Promised Emission Cuts Still Insufficient, Experts Say
Oslo. Nations accounting for most of the world’s greenhouse gas emissions have restated their promises to fight climate change, meeting a Sunday deadline in a low-key endorsement of December’s “Copenhagen Accord”.
Experts say their promised curbs on greenhouse gas emissions by 2020 are too small to meet the accord’s key goal of limiting global warming to less than 2 degrees Celsius above pre-industrial times.
The UN Climate Change Secretariat plans to publish a list of submissions on Monday. That may put pressure on all capitals to keep their promises.
Countries accounting for at least two-thirds of emissions — led by China, the United States and the European Union — have all written in. Smaller emitters, from the Philippines to Mali, have also sent promises or asked to be associated with the deal.
“Most of the industrialized countries’ promises are in the ‘inadequate’ category,” said Niklas Hoehne, director of energy and climate policy at climate consultant Ecofys, which assesses how far national commitments will help limit climate change.
“The US is not enough, the European Union is not enough.
For the major developed countries it’s still far behind what is expected, except for Japan and Norway,” he said.
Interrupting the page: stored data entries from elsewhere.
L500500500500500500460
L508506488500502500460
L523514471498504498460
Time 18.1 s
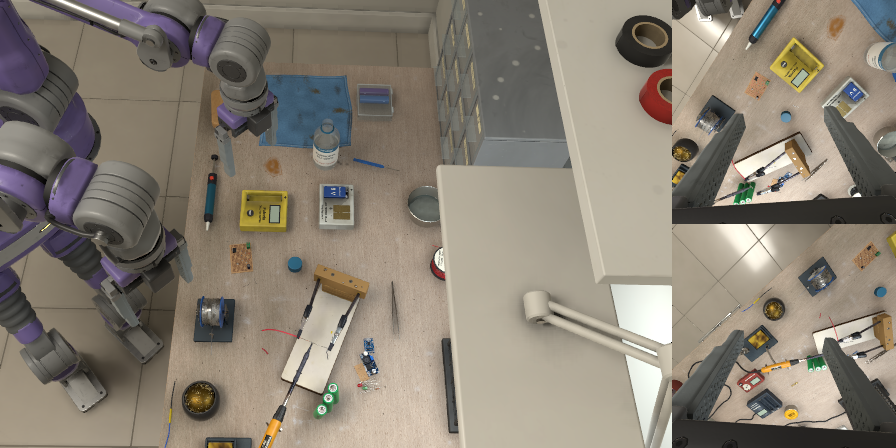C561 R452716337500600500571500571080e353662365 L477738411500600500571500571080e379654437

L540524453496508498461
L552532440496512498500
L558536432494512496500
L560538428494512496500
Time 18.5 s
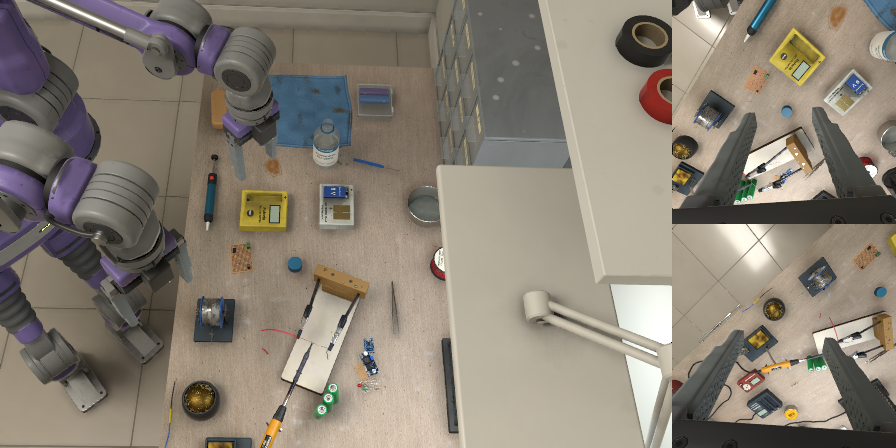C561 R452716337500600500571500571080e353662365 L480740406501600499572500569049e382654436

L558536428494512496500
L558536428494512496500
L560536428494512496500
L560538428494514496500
Some developing nations, such as Brazil or Mexico, were making relatively greater efforts, he said.
The accord’s goal of limiting warming to below 2 C — meant to help limit floods, droughts, wildfires and rising seas — is twinned with promises of $28 billion in aid for developing nations from 2010-12, rising to $100 billion a year from 2020.
Ecofys reckons that the promised curbs will set the world towards a 3.5 degrees Celsius rise in temperatures, not 2.